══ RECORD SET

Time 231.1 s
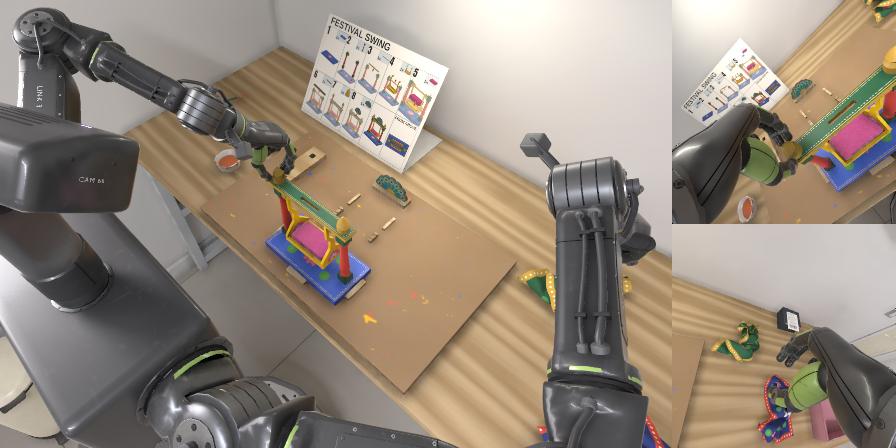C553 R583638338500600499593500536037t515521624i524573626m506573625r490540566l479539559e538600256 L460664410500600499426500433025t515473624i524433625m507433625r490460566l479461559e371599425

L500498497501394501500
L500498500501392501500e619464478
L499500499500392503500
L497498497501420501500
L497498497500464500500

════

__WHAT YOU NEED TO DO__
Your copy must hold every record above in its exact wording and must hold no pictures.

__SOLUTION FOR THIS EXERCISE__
Time 231.1 s
C553 R583638338500600499593500536037t515521624i524573626m506573625r490540566l479539559e538600256 L460664410500600499426500433025t515473624i524433625m507433625r490460566l479461559e371599425

L500498497501394501500
L500498500501392501500e619464478
L499500499500392503500
L497498497501420501500
L497498497500464500500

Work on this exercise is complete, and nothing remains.